Orlando Science Center is revamping its restaurant area so it can double as an exhibit that examines food and health issues. The project is a collaboration with 4Roots, a nonprofit alliance founded by restaurateur John Rivers.
The 4Roots Café is expected to open on the ground floor of the science center in late October.
“There’s such mission alignment, not between our restaurants, but between our farm and our foundation and what we’re doing,” Rivers said during a preview of the space. “It’s all about education, and it’s all about inspiring young minds and young hearts.”
The goal is to make the dining experience fun, interactive and engaging, said Joann Newman, president and CEO of Orlando Science Center.
“I think the possibilities are so exciting, but what we really want to do is help educate, bring awareness to some of the issues around the food system,” she said. “I think we can make a difference in our community by helping to educate and have some calls to action.”
The space, where a Subway franchise had operated, will feature exhibits and large screen to help show cooking and science demonstrations. One planned exhibit will explain hydroponics, and there will be a section devoted to Florida’s “food heroes,” Newman said.

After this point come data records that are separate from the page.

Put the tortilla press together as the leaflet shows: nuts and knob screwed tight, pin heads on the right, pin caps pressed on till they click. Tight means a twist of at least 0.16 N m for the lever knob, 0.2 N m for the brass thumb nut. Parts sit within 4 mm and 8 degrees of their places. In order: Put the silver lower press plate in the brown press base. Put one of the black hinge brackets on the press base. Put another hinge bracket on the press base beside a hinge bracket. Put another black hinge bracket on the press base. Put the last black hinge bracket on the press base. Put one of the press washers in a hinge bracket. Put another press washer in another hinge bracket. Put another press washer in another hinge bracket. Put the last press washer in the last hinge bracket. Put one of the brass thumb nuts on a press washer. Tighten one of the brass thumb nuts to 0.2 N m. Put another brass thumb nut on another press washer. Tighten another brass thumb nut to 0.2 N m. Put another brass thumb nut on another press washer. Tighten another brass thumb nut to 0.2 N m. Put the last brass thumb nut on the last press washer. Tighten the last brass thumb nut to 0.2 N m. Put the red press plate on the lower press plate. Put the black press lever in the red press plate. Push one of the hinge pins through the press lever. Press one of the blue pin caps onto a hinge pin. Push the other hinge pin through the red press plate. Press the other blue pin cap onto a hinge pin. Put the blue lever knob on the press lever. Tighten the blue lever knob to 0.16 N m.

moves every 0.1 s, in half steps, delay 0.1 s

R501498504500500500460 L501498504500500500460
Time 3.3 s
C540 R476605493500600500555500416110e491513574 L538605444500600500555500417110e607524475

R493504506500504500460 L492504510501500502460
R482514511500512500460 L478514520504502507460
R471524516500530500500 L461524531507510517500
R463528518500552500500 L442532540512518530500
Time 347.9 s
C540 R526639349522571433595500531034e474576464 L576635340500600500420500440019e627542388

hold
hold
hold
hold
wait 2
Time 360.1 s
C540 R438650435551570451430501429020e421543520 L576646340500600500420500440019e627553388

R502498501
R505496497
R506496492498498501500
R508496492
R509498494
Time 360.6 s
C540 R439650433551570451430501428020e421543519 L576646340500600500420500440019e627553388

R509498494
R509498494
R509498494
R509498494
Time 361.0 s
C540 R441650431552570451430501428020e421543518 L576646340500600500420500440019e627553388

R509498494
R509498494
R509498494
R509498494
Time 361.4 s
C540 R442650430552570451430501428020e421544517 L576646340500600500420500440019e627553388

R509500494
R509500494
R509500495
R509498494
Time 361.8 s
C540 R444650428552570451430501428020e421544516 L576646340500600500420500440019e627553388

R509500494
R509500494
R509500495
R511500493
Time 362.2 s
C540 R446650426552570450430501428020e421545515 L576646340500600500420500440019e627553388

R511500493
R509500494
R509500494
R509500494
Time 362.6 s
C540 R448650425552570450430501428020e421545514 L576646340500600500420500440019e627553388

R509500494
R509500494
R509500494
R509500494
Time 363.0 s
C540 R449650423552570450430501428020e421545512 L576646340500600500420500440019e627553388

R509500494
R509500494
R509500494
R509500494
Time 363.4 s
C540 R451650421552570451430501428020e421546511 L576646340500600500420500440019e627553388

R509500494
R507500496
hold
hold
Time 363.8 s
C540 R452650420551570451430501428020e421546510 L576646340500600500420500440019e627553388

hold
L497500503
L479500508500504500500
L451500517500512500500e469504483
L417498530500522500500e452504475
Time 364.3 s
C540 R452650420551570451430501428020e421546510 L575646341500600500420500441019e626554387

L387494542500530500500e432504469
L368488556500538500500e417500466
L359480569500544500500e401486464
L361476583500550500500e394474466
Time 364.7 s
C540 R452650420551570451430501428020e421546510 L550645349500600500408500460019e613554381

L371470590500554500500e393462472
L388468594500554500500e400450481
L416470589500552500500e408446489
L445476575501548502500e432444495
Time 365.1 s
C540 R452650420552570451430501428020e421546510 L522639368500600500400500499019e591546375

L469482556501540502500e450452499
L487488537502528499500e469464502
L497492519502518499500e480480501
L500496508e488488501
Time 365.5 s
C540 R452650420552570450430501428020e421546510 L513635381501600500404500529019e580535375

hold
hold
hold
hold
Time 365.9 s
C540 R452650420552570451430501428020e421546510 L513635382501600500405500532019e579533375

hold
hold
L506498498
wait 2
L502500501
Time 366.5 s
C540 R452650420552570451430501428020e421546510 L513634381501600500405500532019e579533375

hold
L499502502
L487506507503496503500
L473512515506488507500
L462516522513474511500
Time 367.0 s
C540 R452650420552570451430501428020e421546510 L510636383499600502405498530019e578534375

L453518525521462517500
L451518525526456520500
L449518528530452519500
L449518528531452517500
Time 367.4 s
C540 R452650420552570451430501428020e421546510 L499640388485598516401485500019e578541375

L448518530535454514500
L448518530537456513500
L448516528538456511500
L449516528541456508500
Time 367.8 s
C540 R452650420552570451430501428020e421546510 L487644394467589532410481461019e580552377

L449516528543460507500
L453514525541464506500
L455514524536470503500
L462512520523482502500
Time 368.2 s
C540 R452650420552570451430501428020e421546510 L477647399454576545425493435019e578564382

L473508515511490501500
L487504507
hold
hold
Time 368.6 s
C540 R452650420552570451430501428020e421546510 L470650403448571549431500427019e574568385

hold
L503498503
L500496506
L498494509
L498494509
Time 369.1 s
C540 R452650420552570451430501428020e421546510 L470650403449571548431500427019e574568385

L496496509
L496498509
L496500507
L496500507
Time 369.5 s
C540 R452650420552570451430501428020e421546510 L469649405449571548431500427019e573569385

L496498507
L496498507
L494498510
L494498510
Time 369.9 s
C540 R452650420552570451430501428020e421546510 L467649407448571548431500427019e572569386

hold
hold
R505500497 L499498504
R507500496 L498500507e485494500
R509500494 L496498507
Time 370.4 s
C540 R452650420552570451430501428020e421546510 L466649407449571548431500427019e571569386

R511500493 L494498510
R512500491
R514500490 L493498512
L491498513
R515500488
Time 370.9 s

“That could be anybody who’s doing innovation around food. Some of it is the technology. There’s amazing drone technology and GPS technology and all those things that are helping us grow more efficiently and more effectively,” she said. “There’s just so many stories.”
Rivers said the goal was not to overpower the diners with learning while eating.
“If you make it fun and you build it into the actual meal and the eating process, I think kids really get engaged,” he said.
“I haven’t seen anything like this. And I’ve gone through a lot of science centers and a lot of museums,” Newman said. “We’ve looked at this space as a dining space for so many years, it was almost a little bit of an ‘a-ha’ for us as well.”
The 4R Foundation is a charitable arm of the 4R Restaurant Group, which includes 4Rivers Smokehouse, The Coop and the 4R Cantina Food Truck. The nonprofit is developing the 4Roots Farm Campus in Orlando, using a holistic approach to food-systems change.
“I love creating concepts, new menus and new items,” Rivers said. For the 4Roots Café, “we wanted it to be very health-oriented, and sustainability-oriented as well, from all the cutlery to the bowls and everything.”
He said the science center location had interesting challenges.
“My average age coming in from my guests is 8 and a half, and they have moms with them that are in a hurry,” he said. There will be a grab-and-go counter alongside build-a-bowl options.
The public will be able to visit 4Roots Café without paying science center admission. Before the pandemic, folks could enter the space from its own entrance, although currently, as a health precaution, everyone must use the museum’s main entrance.